Member of the Pennsylvania Senate
- In office 1825–1828
- Constituency: Berks and Schuylkill counties

Personal details
- Born: December 26, 1768 Pike Township, Berks County, Pennsylvania, British America
- Died: May 22, 1831 (aged 62) Pike Township, Berks County, Pennsylvania, U.S.
- Resting place: Church Union Cemetery Boyertown, Pennsylvania, U.S.
- Party: Democratic
- Spouse: Catharine Oyster ​(m. 1789)​
- Children: 9
- Occupation: Politician; farmer; blacksmith;

= George Schall =

American politician (1768–1831)

George Schall Jr. (December 26, 1768 – May 22, 1831) was an American politician from Pennsylvania.

==Early life==
George Schall Jr. was born on December 26, 1768, in Pike Township, Berks County, Pennsylvania, to Catherine (née Newhard or Neuhard) and George Schall. His father immigrated from Germany and served in the Revolutionary War.

==Career==
Schall worked as a farmer and blacksmith. In 1796, he built a grist and saw mill on the Schall homestead.

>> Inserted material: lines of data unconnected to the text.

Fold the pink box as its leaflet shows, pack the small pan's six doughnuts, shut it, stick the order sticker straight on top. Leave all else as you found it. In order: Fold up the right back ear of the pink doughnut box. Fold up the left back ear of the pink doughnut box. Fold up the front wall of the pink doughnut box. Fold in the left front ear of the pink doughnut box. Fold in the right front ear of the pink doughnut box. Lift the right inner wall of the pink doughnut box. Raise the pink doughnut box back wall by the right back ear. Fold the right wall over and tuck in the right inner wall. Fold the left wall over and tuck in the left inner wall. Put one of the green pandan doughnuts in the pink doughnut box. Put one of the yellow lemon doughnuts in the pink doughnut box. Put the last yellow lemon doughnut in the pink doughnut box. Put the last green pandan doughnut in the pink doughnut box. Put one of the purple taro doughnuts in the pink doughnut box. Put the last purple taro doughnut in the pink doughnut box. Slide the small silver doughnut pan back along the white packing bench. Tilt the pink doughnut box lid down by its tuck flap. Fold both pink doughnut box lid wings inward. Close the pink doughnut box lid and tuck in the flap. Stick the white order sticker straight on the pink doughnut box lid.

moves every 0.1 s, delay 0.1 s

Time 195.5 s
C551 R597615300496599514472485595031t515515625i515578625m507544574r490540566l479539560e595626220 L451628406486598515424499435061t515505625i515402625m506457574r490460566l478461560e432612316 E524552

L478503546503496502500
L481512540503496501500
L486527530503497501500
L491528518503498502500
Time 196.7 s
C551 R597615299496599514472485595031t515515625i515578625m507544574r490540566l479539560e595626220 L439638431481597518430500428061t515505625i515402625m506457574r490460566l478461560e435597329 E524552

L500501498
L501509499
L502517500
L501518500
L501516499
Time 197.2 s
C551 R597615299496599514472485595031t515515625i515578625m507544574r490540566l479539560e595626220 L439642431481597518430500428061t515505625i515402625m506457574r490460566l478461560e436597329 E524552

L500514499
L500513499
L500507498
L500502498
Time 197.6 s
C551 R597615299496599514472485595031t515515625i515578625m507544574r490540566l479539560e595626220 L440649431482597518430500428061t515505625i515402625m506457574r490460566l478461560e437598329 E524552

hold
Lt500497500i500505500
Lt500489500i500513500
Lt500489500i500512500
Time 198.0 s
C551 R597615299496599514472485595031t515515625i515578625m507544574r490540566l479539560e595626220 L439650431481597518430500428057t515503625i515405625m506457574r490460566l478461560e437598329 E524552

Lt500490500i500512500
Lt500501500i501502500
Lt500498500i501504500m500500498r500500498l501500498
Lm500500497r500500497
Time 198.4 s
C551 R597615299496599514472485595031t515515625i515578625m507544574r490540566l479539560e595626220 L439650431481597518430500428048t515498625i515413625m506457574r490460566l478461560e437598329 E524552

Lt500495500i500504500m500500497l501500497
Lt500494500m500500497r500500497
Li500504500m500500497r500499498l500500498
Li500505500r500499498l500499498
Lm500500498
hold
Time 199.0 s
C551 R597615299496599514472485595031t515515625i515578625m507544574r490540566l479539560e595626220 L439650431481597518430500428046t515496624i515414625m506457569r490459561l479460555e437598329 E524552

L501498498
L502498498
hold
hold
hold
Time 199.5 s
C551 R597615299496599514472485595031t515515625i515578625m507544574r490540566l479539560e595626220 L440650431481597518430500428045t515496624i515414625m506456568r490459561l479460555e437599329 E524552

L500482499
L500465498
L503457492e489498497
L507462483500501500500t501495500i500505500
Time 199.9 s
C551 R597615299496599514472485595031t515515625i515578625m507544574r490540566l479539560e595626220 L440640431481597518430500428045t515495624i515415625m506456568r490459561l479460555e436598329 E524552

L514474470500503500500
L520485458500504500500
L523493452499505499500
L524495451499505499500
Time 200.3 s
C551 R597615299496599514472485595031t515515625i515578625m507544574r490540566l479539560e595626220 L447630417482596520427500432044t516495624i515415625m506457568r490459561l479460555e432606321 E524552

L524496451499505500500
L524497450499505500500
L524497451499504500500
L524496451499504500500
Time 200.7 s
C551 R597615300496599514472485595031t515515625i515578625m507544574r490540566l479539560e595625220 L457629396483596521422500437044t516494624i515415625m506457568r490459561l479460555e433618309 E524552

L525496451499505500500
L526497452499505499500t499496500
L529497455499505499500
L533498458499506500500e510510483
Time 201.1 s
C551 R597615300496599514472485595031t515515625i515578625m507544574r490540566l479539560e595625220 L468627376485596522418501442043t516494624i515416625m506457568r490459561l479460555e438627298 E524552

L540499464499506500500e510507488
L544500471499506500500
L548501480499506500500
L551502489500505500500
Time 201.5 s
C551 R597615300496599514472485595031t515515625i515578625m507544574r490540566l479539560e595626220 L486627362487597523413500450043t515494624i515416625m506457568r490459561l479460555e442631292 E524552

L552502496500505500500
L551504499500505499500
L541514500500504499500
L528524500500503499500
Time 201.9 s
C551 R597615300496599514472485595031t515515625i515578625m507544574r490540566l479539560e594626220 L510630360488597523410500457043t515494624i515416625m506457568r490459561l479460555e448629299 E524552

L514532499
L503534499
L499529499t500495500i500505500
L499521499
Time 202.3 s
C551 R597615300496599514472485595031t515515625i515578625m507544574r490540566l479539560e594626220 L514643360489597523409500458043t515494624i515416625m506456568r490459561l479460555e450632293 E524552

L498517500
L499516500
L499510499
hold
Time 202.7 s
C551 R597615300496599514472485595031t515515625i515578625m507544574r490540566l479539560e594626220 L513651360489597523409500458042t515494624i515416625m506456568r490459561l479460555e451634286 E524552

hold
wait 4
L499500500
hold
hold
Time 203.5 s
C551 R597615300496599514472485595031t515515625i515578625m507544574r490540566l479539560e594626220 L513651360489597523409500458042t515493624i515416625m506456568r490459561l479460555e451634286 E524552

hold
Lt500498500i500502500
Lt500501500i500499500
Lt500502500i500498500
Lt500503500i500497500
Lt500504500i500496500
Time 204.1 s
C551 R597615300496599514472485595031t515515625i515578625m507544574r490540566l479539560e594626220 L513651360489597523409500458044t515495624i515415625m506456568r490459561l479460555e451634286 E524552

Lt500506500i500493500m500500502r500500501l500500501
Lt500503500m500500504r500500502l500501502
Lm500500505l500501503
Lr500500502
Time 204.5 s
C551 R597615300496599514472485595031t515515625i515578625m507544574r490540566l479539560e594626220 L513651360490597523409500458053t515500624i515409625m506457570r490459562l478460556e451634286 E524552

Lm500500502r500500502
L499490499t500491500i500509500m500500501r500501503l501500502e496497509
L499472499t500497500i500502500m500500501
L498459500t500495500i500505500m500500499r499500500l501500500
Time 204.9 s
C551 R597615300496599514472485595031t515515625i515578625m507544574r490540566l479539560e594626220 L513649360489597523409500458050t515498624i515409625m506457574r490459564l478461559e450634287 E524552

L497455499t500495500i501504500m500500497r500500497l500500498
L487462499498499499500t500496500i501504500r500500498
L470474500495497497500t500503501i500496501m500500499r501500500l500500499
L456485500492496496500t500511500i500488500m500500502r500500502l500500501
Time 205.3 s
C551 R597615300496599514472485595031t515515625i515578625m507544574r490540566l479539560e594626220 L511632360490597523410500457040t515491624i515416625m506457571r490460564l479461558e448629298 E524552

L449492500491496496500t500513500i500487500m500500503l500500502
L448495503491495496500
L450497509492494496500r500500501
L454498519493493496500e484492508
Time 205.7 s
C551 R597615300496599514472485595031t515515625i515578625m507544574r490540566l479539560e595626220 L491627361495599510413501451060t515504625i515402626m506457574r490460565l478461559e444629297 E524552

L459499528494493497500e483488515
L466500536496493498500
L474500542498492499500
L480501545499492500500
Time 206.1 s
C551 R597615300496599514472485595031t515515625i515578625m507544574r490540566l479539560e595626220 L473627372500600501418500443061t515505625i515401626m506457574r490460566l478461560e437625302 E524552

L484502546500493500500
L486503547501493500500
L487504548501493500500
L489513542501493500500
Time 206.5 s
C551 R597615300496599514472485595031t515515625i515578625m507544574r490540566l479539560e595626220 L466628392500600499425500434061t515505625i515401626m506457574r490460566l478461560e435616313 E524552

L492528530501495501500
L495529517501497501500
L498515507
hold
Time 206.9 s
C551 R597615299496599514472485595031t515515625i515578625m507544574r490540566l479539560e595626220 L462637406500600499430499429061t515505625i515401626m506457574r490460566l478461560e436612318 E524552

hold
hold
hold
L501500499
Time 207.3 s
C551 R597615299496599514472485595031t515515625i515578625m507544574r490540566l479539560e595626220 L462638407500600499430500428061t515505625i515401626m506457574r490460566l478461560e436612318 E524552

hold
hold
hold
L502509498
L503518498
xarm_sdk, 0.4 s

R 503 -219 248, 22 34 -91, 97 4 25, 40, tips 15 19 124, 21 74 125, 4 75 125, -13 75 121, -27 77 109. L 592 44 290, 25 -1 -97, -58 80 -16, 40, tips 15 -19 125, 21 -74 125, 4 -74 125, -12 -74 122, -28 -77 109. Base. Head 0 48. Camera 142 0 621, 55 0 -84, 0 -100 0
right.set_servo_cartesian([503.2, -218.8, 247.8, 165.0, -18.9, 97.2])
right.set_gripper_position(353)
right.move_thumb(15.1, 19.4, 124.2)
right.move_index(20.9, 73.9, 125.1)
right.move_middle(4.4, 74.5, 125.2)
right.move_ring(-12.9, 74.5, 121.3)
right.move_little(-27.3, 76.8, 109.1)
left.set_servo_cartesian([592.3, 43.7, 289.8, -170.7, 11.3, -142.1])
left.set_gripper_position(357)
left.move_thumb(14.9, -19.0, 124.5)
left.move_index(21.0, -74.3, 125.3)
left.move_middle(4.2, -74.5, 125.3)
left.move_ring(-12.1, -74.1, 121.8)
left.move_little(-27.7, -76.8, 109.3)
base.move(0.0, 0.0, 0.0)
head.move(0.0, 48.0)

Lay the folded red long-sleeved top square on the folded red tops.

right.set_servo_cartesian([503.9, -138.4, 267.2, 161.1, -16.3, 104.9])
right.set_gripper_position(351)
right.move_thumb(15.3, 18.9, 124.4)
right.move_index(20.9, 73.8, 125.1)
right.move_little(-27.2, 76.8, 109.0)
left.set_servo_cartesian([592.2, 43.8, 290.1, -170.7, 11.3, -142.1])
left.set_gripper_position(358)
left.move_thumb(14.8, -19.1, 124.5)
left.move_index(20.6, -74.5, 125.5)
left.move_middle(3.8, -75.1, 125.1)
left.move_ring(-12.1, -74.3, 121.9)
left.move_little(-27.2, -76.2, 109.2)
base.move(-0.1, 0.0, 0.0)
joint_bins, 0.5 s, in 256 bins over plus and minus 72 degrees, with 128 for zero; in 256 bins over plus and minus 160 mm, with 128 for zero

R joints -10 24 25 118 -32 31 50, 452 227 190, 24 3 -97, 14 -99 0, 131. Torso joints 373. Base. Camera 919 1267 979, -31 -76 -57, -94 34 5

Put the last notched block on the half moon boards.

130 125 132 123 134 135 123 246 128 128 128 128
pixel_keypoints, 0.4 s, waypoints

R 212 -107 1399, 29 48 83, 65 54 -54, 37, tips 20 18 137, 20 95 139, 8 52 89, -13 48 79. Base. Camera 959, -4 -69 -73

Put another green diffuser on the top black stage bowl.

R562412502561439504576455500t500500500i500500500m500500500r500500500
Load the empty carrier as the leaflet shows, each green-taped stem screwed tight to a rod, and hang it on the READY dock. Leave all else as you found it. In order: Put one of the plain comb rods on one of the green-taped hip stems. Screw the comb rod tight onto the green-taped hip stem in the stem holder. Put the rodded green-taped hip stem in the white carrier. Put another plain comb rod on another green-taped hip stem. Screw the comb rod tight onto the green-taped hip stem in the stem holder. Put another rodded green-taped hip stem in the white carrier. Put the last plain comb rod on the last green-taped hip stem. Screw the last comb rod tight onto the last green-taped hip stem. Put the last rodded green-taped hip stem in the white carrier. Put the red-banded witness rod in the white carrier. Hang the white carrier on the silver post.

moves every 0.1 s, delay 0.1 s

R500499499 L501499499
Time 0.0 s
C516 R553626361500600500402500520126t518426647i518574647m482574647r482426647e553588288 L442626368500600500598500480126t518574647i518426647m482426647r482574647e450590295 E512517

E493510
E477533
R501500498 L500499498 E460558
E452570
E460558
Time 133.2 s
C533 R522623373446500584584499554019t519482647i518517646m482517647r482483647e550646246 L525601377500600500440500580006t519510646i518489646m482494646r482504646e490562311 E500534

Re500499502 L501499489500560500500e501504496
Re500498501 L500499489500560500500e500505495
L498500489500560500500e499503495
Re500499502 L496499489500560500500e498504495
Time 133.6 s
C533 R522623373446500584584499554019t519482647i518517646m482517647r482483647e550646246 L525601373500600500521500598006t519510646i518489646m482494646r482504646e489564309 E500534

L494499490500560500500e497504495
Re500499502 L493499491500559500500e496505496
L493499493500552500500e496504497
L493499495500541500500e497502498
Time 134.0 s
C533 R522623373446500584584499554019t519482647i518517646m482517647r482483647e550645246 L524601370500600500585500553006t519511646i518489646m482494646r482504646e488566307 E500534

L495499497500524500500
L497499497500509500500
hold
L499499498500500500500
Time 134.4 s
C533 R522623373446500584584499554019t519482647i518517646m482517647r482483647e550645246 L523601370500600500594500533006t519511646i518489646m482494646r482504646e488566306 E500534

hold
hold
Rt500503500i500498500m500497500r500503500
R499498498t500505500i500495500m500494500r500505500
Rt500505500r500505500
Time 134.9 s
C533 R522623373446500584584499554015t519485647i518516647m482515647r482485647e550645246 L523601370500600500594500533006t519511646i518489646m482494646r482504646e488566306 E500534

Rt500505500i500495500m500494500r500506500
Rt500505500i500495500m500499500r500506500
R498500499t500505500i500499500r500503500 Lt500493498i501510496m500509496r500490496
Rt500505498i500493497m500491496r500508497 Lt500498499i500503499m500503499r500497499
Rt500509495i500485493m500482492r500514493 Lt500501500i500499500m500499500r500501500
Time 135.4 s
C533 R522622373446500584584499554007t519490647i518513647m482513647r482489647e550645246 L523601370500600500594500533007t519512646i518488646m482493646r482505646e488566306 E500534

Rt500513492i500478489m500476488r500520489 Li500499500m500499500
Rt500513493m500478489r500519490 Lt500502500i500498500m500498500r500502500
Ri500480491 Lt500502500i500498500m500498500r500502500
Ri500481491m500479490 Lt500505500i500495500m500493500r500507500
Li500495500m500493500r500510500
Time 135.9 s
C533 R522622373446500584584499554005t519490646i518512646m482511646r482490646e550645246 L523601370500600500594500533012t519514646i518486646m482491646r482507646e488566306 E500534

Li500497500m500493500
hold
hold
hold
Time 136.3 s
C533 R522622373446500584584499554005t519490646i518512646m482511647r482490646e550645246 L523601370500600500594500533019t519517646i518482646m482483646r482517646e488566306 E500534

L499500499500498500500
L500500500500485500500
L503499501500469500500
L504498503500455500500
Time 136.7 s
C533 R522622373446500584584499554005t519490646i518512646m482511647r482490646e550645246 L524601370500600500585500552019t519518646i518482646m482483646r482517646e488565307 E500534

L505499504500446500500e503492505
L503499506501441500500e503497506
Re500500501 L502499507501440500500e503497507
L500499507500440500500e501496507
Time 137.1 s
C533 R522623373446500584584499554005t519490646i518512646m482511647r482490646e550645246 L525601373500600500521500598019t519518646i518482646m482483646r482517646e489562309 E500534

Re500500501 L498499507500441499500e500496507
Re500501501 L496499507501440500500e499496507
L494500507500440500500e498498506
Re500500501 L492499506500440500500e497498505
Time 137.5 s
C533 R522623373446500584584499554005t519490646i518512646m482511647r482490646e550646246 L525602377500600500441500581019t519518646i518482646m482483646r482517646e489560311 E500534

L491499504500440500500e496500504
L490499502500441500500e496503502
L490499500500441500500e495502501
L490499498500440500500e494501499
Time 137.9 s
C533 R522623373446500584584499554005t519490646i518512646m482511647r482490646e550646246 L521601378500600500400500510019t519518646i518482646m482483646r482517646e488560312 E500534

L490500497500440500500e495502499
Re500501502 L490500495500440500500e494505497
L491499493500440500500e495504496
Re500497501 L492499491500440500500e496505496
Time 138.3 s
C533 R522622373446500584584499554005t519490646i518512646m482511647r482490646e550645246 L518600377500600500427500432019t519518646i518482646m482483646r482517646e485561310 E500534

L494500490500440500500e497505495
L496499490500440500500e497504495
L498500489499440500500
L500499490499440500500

Schall was a Democrat. He served as a member of the Pennsylvania Senate, representing Berks and Schuylkill counties from 1824 to 1828.

==Personal life==
Schall married Catharine Oyster on November 10, 1789. His wife died in 1846. They had nine children, David (1790–1792), George, John, Hannah, Catharine, David (1801–1877), Mary, William (1805–1805) and William (born 1810). His sixth child, David, served as associate judge of Berks County and his grandson William A. Schall served in the Civil War. He was a member of the Reformed Church.

Schall died on May 22, 1831, in Pike Township. He was buried in Church Union Cemetery in Boyertown.